Process Lifecycle Issues

The cleanup mechanism is insufficient:

on_exit(fn ->
  System.delete_env(env_var)  # This only runs AFTER the test
end)

By the time cleanup runs, subsequent tests have already been contaminated.

Evidence from Test Output

From the provided test run:

🟡 [TEST MODE] Using MOCK FALLBACK for gemini (no API key detected)  # Early tests
# ... many tests later ...
🟢 [TEST MODE] Using LIVE API for gemini (API key: mock***)           # Contaminated tests

This clearly shows the progression from clean mock state to contaminated “live” state.

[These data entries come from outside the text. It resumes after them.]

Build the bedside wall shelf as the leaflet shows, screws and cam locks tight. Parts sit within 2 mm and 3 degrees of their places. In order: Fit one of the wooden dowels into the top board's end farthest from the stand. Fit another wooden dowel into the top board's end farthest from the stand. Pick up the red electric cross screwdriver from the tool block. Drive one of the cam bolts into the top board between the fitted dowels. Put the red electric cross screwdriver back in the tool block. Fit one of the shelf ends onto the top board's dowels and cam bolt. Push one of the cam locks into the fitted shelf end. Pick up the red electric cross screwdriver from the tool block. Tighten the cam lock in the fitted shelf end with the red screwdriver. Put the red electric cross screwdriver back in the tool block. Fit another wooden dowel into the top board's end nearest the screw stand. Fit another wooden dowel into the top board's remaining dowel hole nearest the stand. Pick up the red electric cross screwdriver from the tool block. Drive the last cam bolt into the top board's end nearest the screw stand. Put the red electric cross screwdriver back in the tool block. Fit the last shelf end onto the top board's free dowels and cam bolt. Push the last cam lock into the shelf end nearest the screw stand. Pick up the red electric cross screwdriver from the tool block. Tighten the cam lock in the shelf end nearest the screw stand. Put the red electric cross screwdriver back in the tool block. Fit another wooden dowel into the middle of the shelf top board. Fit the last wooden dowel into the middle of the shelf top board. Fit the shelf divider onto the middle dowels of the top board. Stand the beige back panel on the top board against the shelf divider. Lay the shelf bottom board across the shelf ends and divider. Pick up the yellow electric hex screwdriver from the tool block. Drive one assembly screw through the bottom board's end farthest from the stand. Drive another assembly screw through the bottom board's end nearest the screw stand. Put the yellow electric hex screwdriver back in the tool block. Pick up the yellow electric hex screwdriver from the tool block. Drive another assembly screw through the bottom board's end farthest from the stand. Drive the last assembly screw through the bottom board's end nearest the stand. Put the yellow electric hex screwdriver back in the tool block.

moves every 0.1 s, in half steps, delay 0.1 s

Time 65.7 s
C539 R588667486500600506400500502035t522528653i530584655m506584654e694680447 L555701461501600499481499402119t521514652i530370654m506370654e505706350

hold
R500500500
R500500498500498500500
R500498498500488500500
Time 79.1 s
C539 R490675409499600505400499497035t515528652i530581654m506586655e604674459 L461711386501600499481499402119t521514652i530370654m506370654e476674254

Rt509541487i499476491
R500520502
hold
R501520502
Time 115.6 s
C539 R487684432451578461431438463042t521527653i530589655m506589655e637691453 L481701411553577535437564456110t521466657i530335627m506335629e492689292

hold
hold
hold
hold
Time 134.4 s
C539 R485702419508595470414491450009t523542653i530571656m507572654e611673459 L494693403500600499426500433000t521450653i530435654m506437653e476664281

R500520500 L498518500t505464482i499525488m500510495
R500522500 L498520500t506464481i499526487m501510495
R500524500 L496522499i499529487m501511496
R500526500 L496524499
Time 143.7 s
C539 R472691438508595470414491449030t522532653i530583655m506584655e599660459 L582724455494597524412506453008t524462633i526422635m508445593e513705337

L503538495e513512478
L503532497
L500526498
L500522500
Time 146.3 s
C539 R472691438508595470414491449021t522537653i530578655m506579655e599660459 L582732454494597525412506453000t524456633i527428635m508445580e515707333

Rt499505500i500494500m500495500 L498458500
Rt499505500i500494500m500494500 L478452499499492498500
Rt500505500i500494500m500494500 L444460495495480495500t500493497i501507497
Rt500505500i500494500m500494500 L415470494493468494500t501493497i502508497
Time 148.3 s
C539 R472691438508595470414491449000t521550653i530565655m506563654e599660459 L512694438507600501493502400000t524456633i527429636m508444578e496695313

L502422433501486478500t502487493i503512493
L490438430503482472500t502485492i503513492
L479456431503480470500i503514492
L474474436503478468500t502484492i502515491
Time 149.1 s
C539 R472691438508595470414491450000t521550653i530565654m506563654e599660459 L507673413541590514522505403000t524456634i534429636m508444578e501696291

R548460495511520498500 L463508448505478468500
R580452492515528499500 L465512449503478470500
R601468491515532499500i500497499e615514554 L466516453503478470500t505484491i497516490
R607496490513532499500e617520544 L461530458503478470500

1. Fix State Isolation (Critical)

Replace global environment mutation with process-local state:

def setup_adaptive_client(provider \\ :gemini) do
  # Store original state
  env_var = get_env_var_name(provider)
  original_value = System.get_env(env_var)
  
  if api_key_available?(provider) do
    # Use actual live API
    {:real, start_live_client(provider)}
  else
    # Use isolated mock without contaminating global state
    {:mock, start_mock_client(provider)}
  end
end

2. Separate Mock and Live Client Paths (Critical)

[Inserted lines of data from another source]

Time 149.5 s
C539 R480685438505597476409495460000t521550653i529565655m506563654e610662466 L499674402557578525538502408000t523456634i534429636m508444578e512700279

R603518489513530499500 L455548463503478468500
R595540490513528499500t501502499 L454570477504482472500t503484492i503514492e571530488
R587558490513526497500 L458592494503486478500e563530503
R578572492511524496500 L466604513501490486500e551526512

Create distinct client types instead of relying on environment variables:

defp start_mock_client(provider) do
  # Create a true mock client that doesn't touch environment variables
  MockClientManager.start_link(provider, mock_responses())
end

defp start_live_client(provider) do
  # Only use when real API keys are confirmed available
  DSPEx.ClientManager.start_link(provider)
end

3. Add State Validation (High Priority)

def setup_adaptive_client(provider \\ :gemini) do
  # Validate clean state before starting
  validate_clean_test_environment(provider)
  
  # ... rest of setup
end

defp validate_clean_test_environment(provider) do
  env_var = get_env_var_name(provider)
  current_value = System.get_env(env_var)
  
  if current_value == "mock-api-key-for-testing-persistent" do
    raise "Test environment contaminated! Mock API key found in global state."
  end
end

Long-term Architectural Changes

  1. Process-local Configuration: Move away from global environment variables for test configuration
  2. Explicit Mock Objects: Create dedicated mock client implementations rather than relying on real clients with fake keys
  3. Test Isolation: Ensure each test runs in a completely isolated environment
  4. State Validation: Add comprehensive pre-test and post-test state validation

Verification Plan

  1. Immediate: Add logging to track environment variable changes during test runs
  2. Short-term: Implement the recommended fixes and verify clean state isolation
  3. Long-term: Develop comprehensive integration test suite that validates both mock and live behavior explicitly

Conclusion

This bug represents a critical failure in test reliability. While tests are passing, they’re not testing what they claim to test. The combination of global state pollution and graceful error handling has created a false sense of security where broken API integration is masked as normal behavior.

Priority: This must be fixed before any production deployment, as it fundamentally undermines confidence in the test suite’s ability to catch real integration issues.